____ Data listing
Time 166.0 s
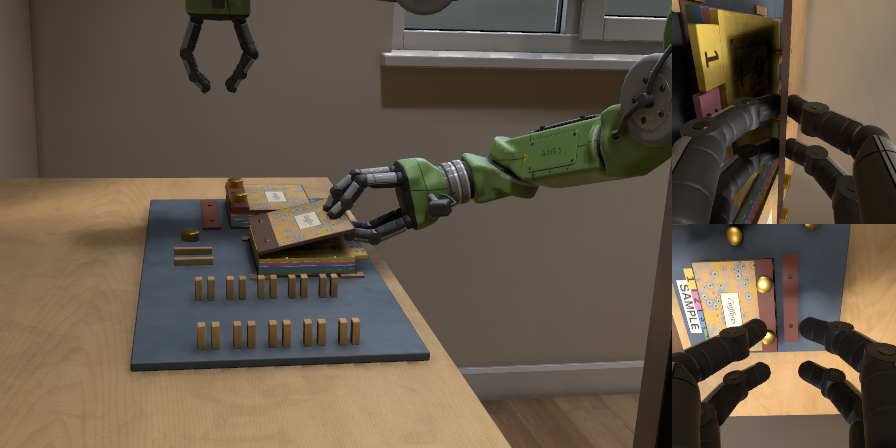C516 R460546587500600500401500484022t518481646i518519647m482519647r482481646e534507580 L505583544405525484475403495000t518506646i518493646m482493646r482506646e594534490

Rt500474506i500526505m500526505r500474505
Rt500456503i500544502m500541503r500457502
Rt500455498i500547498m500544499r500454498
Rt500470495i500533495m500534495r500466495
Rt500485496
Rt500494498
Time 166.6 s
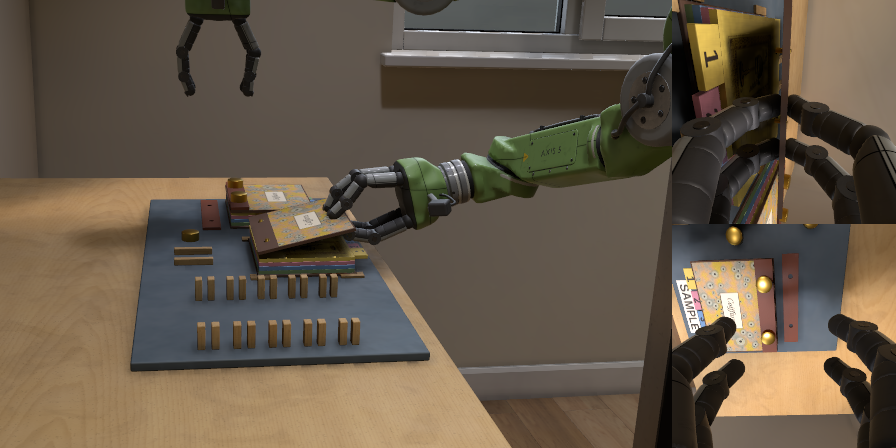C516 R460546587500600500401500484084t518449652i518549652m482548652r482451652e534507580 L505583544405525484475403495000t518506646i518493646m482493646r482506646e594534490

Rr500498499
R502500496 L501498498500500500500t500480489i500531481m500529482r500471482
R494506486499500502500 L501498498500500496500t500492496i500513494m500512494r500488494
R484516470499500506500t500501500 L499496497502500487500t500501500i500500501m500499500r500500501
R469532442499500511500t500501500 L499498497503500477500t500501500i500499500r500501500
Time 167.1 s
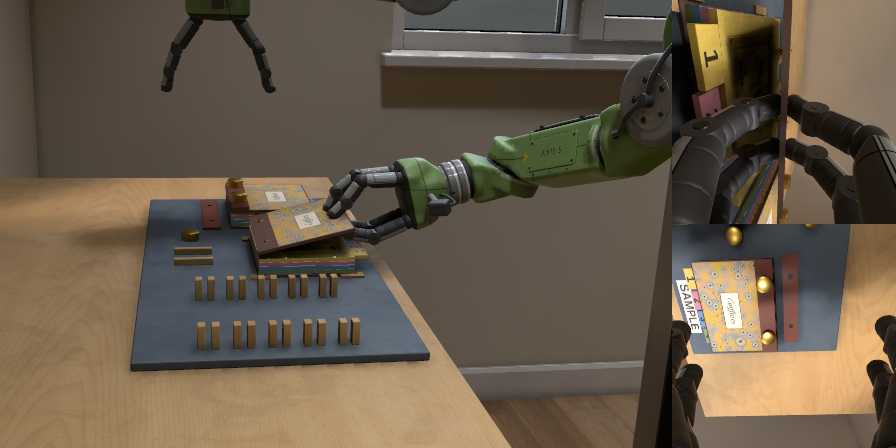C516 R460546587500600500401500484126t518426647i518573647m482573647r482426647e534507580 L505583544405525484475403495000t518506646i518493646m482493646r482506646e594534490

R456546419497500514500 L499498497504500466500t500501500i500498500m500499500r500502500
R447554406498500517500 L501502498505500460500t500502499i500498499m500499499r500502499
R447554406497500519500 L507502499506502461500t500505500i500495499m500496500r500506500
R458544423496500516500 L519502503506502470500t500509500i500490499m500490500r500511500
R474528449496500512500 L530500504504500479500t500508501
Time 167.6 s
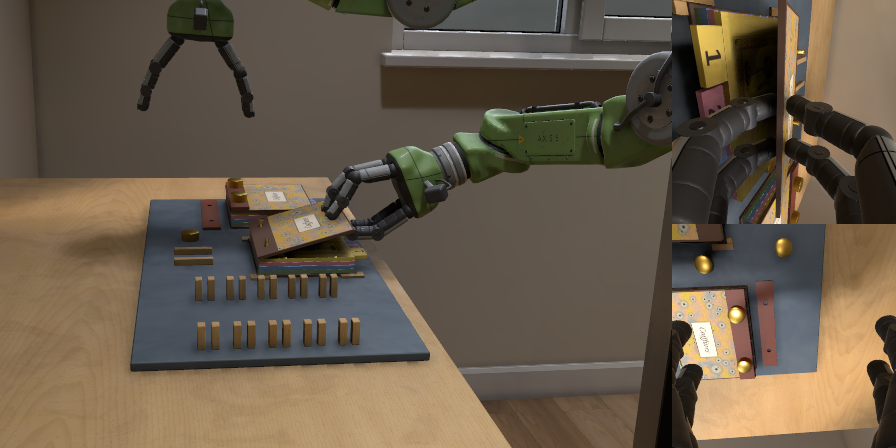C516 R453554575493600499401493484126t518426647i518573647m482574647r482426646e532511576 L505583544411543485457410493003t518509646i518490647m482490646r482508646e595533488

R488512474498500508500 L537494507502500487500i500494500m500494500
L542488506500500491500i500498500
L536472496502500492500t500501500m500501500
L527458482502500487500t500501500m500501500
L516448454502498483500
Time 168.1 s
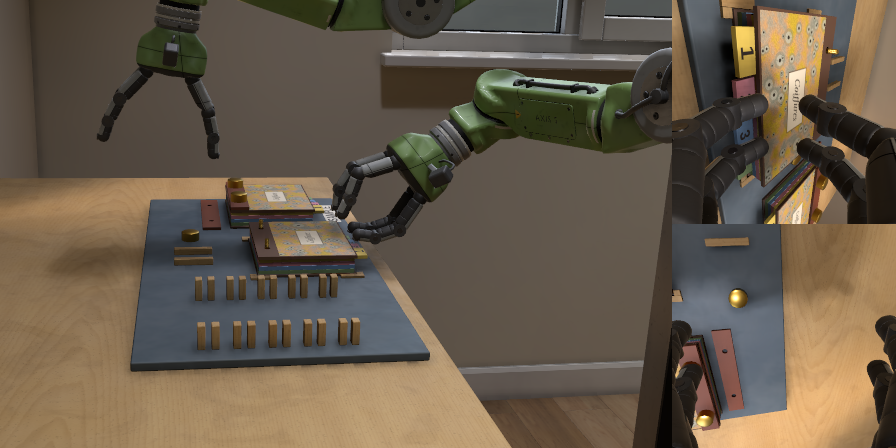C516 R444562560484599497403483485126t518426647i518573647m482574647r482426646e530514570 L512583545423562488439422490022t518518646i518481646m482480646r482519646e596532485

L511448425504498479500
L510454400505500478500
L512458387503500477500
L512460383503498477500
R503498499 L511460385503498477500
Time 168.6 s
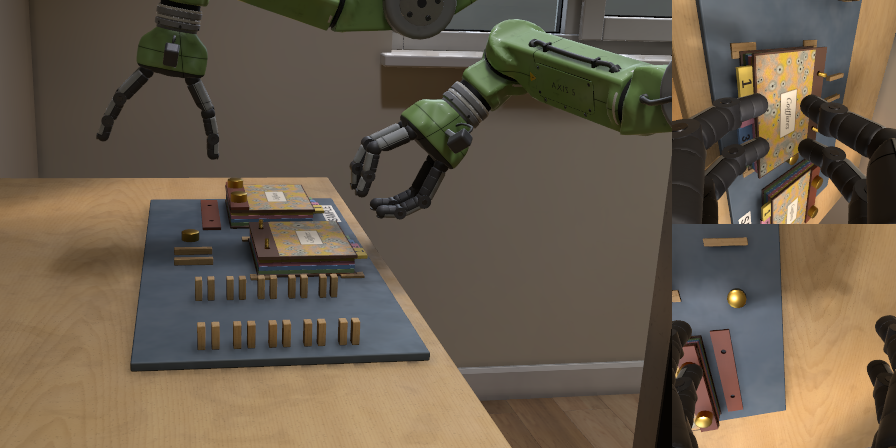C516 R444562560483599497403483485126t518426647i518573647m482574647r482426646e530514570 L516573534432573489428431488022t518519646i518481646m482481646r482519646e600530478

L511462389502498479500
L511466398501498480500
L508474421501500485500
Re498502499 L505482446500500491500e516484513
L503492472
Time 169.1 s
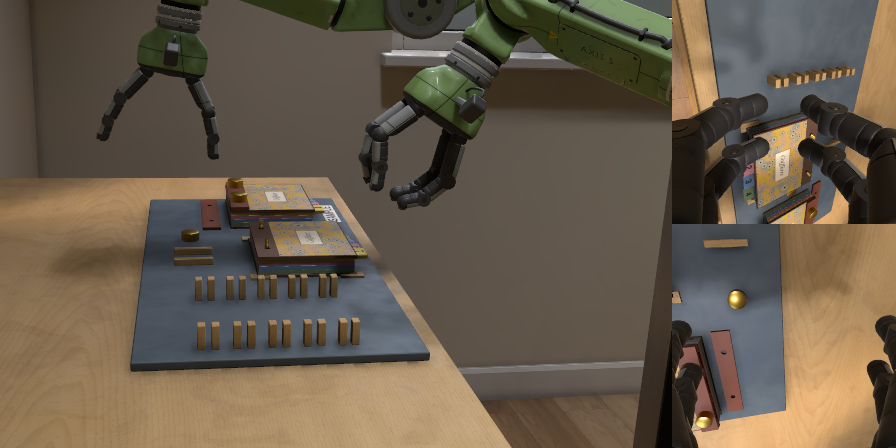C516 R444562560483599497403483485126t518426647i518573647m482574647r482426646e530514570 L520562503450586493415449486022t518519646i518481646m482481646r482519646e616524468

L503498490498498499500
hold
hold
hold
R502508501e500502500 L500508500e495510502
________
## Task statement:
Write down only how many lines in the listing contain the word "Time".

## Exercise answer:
7